The traditional correspondent banking model for cross-border payments involves three to five intermediary banks, each adding fees and processing time. Blockchain-based alternatives reduce this to a single transfer between sender and receiver, settling in minutes. The cost reduction is proportional to the number of intermediaries eliminated: from 3% to 5% per transfer to fractions of a percent.
The Tokenisation Layer
Tokenisation, representing real-world assets as digital tokens on a blockchain, is building a new infrastructure layer on top of existing financial markets. The assets being tokenised include government bonds, corporate bonds, money market funds, real estate, private equity, and commodities.
BlackRock’s BUIDL fund (tokenised US Treasury exposure on Ethereum) attracted over $500 million in assets. Franklin Templeton’s OnChain US Government Money Fund exceeded $700 million. Ondo Finance, Maple Finance, and Centrifuge are building tokenised credit products that connect blockchain-based lending with real-world borrowers.
The infrastructure implications of tokenisation are significant. Tokenised assets can trade 24/7, unlike traditional securities markets that close at 4pm and do not operate on weekends. They can be fractionalised, allowing investors to buy $100 of a Treasury bond or $50 of a real estate fund. They can be programmed, with smart contracts that automatically distribute interest payments, enforce transfer restrictions, and manage compliance requirements.
Blockchain as a Service (BaaS) holds 51.72% of the blockchain technology market by component, per Fortune Business Insights. That share indicates that most institutions are accessing blockchain infrastructure through cloud-based services rather than building their own nodes and networks. The BaaS model lowers the barrier to entry for institutions that want to use blockchain without managing the underlying technology.
Integration With Existing Infrastructure
Blockchain does not replace existing financial infrastructure in one step. It integrates with it. SWIFT’s blockchain interoperability trials demonstrate this: rather than asking 11,000 institutions to abandon SWIFT and adopt a new network, SWIFT is building connectors that allow blockchain-based platforms to communicate through existing SWIFT messaging infrastructure.
Central bank digital currencies (CBDCs) represent another integration point. The digital euro, digital pound, and e-CNY will coexist with existing payment systems, not replace them. Commercial banks will need infrastructure that handles both traditional deposits and CBDC balances, both conventional payments and tokenised settlements.

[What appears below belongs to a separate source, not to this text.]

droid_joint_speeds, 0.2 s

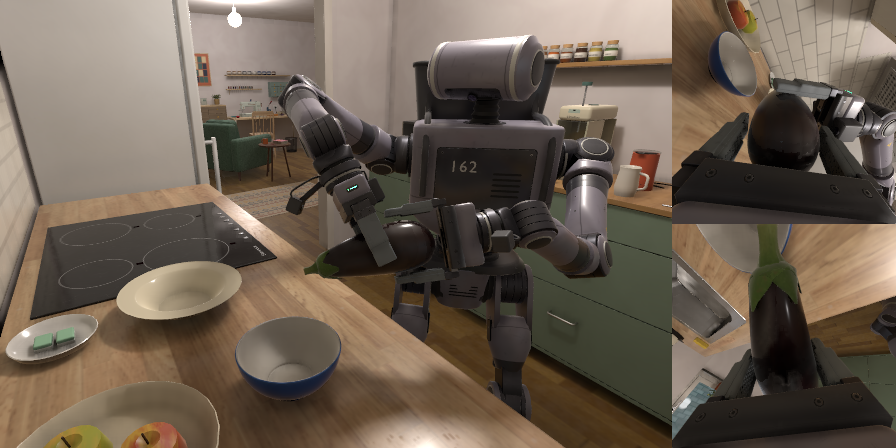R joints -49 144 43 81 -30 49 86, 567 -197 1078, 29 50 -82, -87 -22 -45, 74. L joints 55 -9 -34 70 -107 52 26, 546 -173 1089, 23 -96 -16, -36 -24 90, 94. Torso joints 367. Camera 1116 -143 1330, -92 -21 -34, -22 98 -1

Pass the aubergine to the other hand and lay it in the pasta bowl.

Eighty-three percent of financial institutions globally are exploring or deploying blockchain solutions, per Coinlaw. The 17% that are not exploring blockchain are increasingly outliers. The infrastructure question is no longer whether blockchain will become part of financial plumbing but how quickly and through which integration pathways.
Private blockchain (used by most institutional deployments) holds 42.47% market share, per Fortune Business Insights, while hybrid blockchain is growing fastest at 45.34% CAGR. Hybrid models, which combine private networks for institutional operations with public network interoperability, are likely to define the mature form of blockchain financial infrastructure. The institutions building for that hybrid future are investing now in technology that will take years to reach full deployment but will fundamentally reshape how financial assets are created, traded, and settled.